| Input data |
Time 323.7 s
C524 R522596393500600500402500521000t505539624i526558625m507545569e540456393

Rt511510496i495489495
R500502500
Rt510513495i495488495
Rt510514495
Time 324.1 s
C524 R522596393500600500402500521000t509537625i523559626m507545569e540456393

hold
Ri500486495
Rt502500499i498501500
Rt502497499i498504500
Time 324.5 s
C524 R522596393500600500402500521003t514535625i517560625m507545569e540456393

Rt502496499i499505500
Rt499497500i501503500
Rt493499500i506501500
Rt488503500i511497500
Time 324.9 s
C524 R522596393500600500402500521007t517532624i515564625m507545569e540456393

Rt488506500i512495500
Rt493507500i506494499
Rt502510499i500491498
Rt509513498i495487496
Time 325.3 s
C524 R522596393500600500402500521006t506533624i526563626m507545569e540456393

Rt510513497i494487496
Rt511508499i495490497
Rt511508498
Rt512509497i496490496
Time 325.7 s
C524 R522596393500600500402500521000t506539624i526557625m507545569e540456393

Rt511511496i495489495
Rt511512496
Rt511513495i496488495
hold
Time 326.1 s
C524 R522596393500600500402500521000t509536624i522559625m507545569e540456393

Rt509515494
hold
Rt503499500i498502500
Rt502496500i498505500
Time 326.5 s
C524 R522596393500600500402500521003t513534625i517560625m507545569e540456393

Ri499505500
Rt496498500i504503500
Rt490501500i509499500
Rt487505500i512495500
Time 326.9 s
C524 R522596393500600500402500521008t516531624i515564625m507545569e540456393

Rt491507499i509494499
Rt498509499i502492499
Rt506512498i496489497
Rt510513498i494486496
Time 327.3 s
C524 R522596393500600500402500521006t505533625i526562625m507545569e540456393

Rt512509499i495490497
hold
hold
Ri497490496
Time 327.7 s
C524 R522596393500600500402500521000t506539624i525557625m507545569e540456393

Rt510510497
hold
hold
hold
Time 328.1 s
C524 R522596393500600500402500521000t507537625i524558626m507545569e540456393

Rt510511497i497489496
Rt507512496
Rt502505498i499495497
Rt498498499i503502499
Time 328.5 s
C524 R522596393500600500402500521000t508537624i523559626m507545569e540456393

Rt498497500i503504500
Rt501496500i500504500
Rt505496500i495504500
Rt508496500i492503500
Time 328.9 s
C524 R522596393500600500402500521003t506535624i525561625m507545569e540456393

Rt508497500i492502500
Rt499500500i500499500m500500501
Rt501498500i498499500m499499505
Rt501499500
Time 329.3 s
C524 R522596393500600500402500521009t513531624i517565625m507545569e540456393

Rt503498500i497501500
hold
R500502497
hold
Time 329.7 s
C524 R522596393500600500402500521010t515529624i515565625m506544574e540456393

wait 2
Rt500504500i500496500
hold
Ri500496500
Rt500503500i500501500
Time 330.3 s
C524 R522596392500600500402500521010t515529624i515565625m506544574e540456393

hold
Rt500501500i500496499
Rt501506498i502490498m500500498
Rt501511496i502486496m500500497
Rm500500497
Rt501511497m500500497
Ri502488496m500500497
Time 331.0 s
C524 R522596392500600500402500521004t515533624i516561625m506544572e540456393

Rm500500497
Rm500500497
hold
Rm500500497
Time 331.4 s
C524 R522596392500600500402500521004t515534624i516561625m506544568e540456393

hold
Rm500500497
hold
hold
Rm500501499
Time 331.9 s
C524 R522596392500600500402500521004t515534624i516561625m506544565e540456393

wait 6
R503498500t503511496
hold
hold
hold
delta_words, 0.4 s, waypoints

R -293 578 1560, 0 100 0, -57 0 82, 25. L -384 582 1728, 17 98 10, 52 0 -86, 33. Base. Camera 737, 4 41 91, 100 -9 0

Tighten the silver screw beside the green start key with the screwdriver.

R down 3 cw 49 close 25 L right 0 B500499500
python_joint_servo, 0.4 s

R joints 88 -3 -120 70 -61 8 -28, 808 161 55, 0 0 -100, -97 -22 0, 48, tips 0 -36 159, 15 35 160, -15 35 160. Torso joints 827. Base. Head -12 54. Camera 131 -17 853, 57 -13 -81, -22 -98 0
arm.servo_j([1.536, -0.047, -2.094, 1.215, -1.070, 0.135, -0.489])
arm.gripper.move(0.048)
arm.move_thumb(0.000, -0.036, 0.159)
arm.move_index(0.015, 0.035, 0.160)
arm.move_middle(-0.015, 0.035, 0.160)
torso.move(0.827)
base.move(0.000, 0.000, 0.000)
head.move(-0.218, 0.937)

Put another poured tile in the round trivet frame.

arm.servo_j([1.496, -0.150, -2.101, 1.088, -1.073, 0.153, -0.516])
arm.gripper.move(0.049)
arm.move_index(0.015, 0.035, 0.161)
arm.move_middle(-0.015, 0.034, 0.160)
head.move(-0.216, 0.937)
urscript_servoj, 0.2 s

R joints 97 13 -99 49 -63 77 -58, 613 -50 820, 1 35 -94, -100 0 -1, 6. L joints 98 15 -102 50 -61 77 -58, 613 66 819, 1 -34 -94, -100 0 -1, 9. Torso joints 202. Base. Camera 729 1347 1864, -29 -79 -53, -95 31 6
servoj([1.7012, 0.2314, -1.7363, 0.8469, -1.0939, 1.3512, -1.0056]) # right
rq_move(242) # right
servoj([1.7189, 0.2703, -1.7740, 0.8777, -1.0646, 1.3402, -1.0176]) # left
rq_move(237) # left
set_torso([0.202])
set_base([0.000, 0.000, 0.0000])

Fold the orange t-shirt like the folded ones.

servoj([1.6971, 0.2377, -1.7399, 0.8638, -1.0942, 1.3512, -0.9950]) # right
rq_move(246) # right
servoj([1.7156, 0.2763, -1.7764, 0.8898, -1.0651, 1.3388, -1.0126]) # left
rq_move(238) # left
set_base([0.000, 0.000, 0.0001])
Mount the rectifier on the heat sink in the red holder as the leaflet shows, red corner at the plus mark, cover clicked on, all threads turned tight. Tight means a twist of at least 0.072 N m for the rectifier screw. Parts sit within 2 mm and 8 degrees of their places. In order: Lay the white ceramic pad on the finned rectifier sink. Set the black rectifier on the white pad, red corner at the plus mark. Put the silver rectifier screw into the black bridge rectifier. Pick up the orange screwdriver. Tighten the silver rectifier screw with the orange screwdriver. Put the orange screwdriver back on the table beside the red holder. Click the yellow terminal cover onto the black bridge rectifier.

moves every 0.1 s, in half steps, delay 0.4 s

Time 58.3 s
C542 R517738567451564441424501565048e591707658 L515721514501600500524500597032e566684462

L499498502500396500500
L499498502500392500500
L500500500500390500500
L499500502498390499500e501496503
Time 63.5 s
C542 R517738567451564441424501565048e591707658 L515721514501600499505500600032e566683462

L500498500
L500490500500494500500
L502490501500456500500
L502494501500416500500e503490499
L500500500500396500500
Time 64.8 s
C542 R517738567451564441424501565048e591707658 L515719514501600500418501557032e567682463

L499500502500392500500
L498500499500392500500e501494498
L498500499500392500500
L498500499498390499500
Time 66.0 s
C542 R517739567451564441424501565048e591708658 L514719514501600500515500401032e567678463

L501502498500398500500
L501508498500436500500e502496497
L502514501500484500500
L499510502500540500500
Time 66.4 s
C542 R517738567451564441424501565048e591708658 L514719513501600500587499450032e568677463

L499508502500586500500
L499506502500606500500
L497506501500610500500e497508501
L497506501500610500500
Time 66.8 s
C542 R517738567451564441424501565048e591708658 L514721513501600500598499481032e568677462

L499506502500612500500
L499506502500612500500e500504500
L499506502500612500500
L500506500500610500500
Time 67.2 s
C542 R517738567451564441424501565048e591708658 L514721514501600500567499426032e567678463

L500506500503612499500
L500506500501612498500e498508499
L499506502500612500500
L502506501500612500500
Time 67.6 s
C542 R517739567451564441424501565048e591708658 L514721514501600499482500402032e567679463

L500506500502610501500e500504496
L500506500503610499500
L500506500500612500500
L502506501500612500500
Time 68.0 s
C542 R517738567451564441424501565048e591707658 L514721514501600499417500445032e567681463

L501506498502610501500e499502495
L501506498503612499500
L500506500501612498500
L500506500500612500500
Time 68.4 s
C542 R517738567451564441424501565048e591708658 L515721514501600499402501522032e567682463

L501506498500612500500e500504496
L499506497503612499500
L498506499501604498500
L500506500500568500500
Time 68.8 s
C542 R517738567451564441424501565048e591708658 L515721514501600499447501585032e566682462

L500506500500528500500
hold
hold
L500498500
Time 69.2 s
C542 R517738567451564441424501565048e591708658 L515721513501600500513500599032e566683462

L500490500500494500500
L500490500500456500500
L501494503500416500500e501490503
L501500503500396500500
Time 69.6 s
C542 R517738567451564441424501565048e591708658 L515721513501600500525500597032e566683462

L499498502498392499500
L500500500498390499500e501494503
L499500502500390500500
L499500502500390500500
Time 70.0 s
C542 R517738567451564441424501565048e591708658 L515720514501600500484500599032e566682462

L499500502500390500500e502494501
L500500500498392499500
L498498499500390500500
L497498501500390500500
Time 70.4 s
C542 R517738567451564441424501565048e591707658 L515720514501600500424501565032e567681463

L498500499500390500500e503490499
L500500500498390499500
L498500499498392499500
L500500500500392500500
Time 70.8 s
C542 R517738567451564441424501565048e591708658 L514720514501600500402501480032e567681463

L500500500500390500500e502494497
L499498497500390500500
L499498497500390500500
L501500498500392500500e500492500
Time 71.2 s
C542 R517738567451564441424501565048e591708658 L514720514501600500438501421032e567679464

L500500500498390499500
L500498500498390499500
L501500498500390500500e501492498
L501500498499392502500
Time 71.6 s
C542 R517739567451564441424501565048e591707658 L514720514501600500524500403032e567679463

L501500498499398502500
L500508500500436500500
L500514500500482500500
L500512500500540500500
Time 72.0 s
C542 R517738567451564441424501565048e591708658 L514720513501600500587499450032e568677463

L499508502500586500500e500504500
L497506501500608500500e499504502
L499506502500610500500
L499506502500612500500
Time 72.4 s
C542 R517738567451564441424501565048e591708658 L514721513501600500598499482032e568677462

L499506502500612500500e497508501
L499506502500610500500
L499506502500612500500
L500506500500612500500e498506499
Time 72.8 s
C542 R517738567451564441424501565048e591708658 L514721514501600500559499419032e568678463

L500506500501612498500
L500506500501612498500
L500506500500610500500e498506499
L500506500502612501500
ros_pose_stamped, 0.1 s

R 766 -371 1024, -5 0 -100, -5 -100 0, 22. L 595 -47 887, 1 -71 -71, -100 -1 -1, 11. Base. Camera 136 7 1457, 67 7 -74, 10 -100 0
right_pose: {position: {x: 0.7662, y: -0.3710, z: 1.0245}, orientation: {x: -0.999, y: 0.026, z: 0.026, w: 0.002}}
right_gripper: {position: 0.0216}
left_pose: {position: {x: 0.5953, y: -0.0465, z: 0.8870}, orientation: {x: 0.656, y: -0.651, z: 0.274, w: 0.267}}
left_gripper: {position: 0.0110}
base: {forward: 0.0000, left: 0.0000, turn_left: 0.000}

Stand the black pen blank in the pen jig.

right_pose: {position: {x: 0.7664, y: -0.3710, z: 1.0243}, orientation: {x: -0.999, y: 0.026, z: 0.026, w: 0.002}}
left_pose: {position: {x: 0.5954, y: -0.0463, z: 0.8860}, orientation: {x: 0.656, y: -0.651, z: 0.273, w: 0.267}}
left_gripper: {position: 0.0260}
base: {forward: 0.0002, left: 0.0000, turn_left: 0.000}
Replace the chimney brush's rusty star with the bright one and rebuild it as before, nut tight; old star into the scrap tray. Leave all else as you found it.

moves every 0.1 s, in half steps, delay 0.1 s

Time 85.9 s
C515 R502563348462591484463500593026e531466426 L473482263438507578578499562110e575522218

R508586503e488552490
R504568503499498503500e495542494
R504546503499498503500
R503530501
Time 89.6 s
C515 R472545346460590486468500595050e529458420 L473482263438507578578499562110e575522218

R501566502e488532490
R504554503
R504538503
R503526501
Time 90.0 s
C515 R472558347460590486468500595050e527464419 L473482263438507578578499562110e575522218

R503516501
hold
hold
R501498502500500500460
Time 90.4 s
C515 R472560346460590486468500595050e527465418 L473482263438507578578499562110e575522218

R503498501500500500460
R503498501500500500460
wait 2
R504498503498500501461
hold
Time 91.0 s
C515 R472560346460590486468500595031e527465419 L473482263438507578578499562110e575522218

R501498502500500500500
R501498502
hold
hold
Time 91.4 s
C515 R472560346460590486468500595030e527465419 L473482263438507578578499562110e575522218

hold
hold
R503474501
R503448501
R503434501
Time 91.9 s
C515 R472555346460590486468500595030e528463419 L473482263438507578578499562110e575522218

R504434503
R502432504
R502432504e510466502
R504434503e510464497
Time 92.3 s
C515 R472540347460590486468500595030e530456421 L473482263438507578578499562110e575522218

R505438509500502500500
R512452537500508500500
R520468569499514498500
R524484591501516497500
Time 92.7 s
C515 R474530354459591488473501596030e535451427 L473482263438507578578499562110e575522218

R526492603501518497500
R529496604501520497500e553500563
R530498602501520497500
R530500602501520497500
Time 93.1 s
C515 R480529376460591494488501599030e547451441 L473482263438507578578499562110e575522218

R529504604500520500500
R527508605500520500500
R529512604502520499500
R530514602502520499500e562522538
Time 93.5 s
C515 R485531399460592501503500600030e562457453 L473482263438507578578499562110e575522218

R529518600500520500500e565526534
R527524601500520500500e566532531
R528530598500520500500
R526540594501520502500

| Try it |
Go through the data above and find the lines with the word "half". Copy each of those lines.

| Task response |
moves every 0.1 s, in half steps, delay 0.4 s
moves every 0.1 s, in half steps, delay 0.1 s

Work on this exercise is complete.